基本的には私はCPTSDICDに掲載されることに賛成である。歓迎すべきことは、この概念のCPTSDの登場が大きな波紋を呼んでいるということだ。誤解を生むかもしれないが、この概念はある一つのマーケットを作った。CPTSDの特集が組まれる。それに関する論文が書かれ、リサーチがなされる。自分はCPTSDに該当するのか、という当事者の方々の関心を集めるだろう。そうして人々はこのことで議論をし、関連する問題、例えばBPDやトラウマに関する興味や関心を掻き立てたことは間違いない。そして当然ながらCPTSDの賛成派と反対派が何となく出来上がり、活発な議論を交わすことにもなろう。私はこのCPTSDが開拓したマーケットは有益なものであると考える。それが様々な問題への関心を深め、問われるべき問いを洗い出す限りにおいて意義があると思う。それらを具体的に述べて終わりにしよう。

まずは順不同に。

長期のトラウマにより引き起こされる精神の障害と言うものの存在がより明らかにされた。

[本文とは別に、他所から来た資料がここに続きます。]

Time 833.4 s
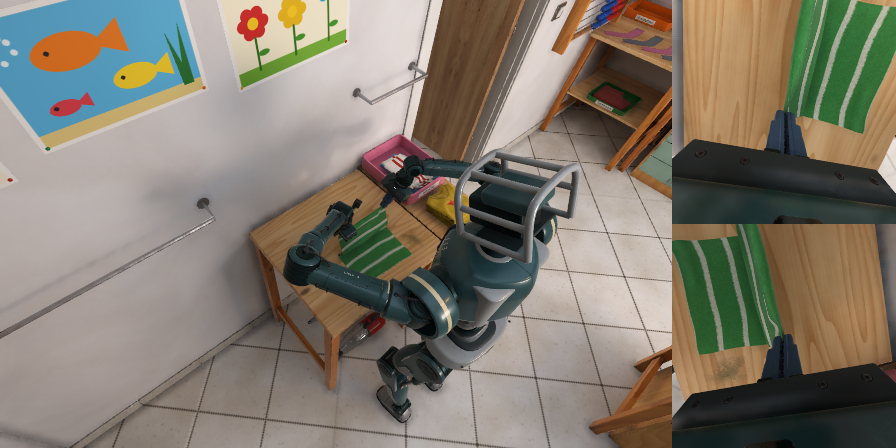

ハーマンの言うCPTSDは結局BPDだ、という議論に関する是非がさらに問い直されるきっかけとなった。

私はこれから起きることは、あの人もこの人もCPTSDだ、という議論であり、いわゆるオーバーダイアグノーシス(過剰診断)である。そしてそれは揺り戻しに会い、「何もかもCPTSDというのはいかがなものか?」という議論が生まれることで、CPTSDという診断が下ることでよりよく理解され、治療を得られる機会が生まれるような一群の人々が残ればいい。

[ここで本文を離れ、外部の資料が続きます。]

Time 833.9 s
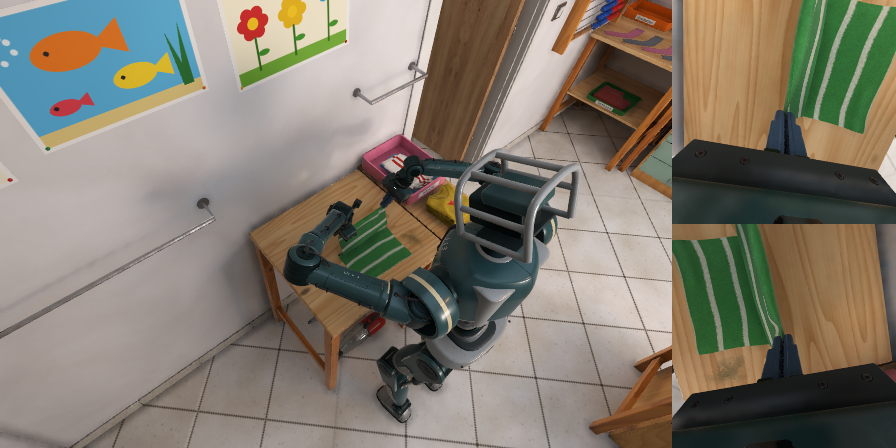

このことはちょうど「発達障害」で起きていることである。様々なケース検討の場で思うのは、かなりの頻度で「でもこの方、発達の問題もありそうだね」という意見に出会い、確かにそのことでケースの理解が一歩進む(ような気がする)という実感を体験するということである。そして発達障害について指摘する人たちの中には、「男性はある意味で程度の差こそあれ皆発達の問題がある」(私のことであった!)という人もいて、一部の人々からはひんしゅくを買い、より適切な診断が付けられるようになるだろう。

 その上で問題点を指摘したい。その診断基準についてである。すでに強調されているように、CPTSDPTSD + DSO という形を取っている。すっきりして紛らわしさが少ないのはいい。しかし本当にこれでよいのか。